The Role of Trust in Healing

“Faith” and “trust” are two different things in the New Testament.  In the First Century, the noun “faith” meant to be persuaded.  That is, to be persuaded that God, Jesus, and the Holy Spirit are real and to believe in them.  So in the simplest terms, “faith” means to be a Christian.

On the other hand, in the First Century the verb “trust” meant to hopefully rely on something. That is, to wait confidently for something to happen.  So in the simplest terms, in the case of healing, “trust” means to wait confidently for a healing that we know is coming.

“Trust” is the act of knowing that the Holy Spirit will – and is – healing us and our family and friends in His own way, in His own time, and in His own place.

Thus, regardless of how we feel, and regardless of what we see with our eyes, we must trust that all of our illnesses, diseases, and afflictions will be fully healed in the time, place, and way that best fits God’s eternal plan for us.  To use the words of an old Christian hymn, our task is to:

“Trust and obey, for there’s no other way.”

What’s the Biggest Lesson in the Gifts of Healings?

The biggest lesson we’ve learned about the Gifts of Healings is that all healing prayers are answered, and all healing prayers have a positive result.  That means our healing prayers for ourselves and others are extremely important and necessary.   They do reinforce God’s plan for us and our family and friends.   The key point to remember is that every healing prayer isn’t answered immediately.   Some are.   But some aren’t.   Because the Holy Spirit doesn’t work on our timetable.  He works on heaven’s timetable.
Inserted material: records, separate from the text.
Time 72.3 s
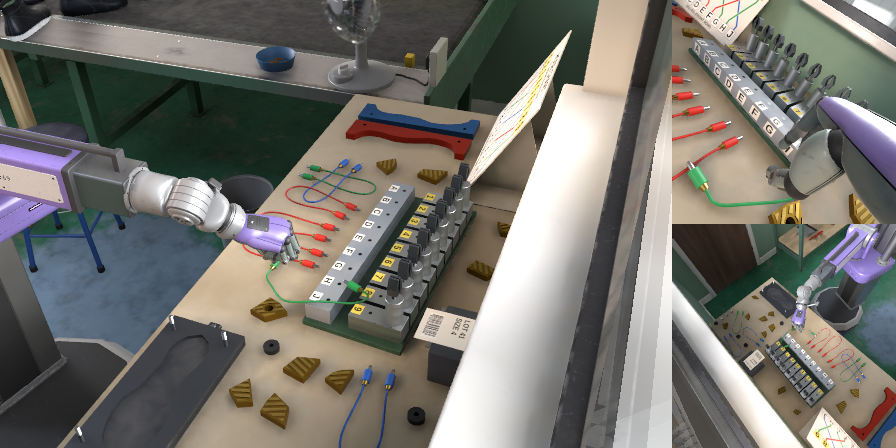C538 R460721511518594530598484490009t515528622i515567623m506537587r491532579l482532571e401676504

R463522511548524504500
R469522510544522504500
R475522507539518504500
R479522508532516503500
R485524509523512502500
Thus, if you have an affliction as you read these lines, and if you’re praying for the healing of that affliction, don’t make the frequent mistake of expecting the affliction to be healed immediately.  Because it may be God’s plan to heal it gradually, partially, in stages, or some other way.   Our role is to pray constantly – and to trust that the result of our prayers – whether or not we can see it, is on the way from the throne room of heaven.

In closing, I once had a friend named Roland.  He’s in heaven now, but whenever something confusing and discouraging happened to him, he always said, “I give God all the credit, and none of the blame.”
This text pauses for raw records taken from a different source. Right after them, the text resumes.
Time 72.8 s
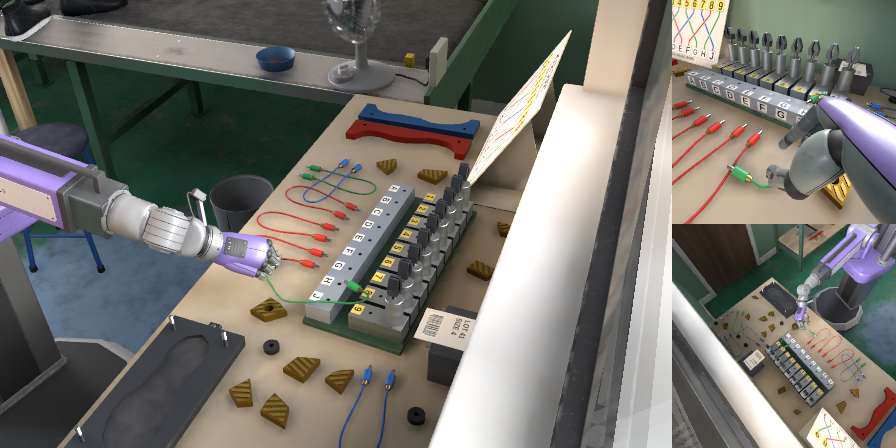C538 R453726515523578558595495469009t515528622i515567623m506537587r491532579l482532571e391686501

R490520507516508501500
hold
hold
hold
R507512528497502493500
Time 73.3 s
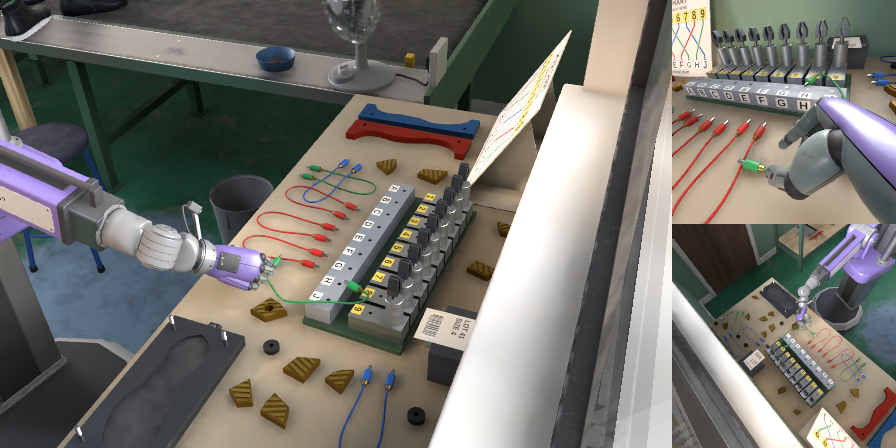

Let’s agree with Roland.  Let’s trust the power and majesty of the Holy Spirit.  Let’s trust the powerful and supernatural Gifts of Healings.  Let’s trust that our healing prayers will soon produce the result God has for us.  And while we wait, let’s pray for the Holy Spirit to fill us with the Fruit of the Spirit, and to give us all of the love, joy, peace, patience, and hope we need to stand strong until God’s plan unfolds.

And let’s always remember to “Trust and obey, for there’s no other way.”